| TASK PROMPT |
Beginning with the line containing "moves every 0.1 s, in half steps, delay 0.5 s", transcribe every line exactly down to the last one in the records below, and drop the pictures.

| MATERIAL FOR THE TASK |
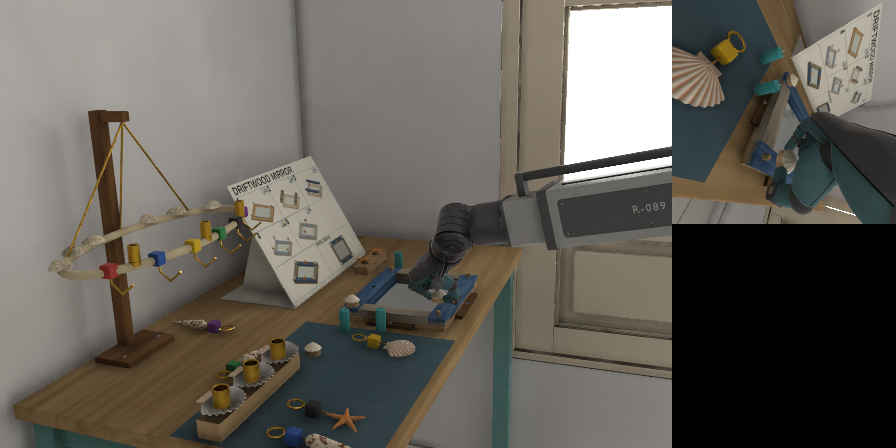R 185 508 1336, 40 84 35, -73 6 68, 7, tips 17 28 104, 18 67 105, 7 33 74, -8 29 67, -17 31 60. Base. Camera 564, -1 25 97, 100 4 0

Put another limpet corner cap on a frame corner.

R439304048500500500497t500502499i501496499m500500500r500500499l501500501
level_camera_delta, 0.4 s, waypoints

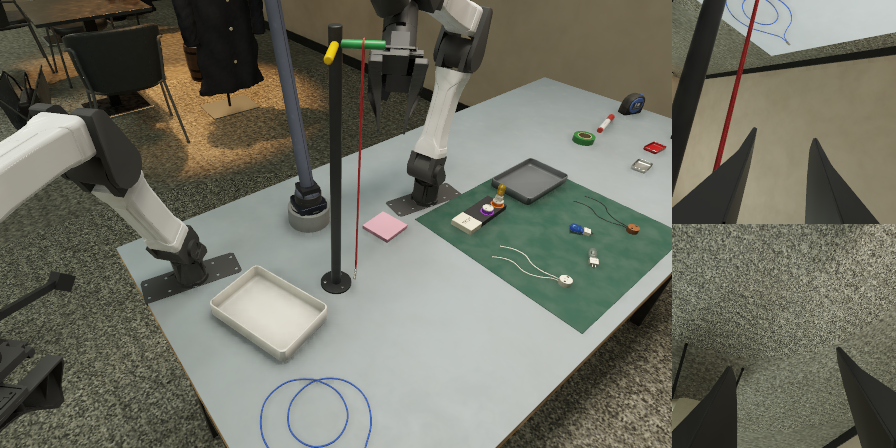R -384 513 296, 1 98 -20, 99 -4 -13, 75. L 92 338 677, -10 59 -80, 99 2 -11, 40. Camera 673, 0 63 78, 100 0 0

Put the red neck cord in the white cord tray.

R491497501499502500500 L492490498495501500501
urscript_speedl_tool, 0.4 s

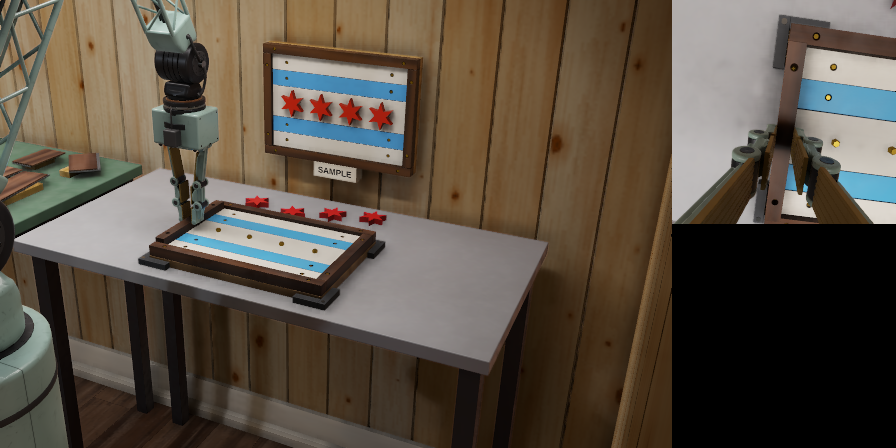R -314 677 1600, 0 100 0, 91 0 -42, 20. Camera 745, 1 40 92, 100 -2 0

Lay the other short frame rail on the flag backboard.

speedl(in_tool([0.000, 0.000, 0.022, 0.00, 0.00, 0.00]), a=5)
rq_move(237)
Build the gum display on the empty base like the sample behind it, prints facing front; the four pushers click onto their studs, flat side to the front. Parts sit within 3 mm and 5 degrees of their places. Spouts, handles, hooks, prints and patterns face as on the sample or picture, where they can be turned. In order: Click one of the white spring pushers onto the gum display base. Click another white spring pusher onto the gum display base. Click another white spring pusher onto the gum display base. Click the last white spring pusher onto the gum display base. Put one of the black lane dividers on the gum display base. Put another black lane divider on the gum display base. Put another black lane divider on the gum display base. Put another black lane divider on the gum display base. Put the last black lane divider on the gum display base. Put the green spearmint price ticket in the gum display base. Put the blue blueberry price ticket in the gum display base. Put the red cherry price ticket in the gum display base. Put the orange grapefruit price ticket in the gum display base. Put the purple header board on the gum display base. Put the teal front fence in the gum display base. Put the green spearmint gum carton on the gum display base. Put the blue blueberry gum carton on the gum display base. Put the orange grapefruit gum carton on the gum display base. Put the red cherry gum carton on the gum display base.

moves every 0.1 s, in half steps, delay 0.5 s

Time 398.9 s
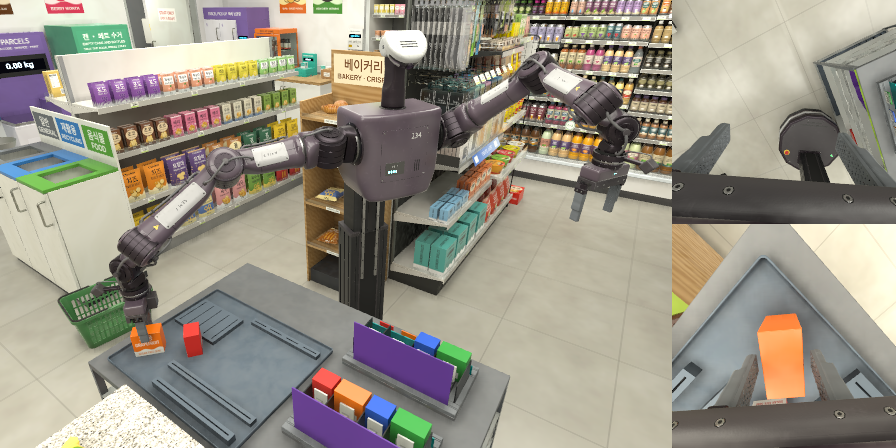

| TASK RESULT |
moves every 0.1 s, in half steps, delay 0.5 s

Time 398.9 s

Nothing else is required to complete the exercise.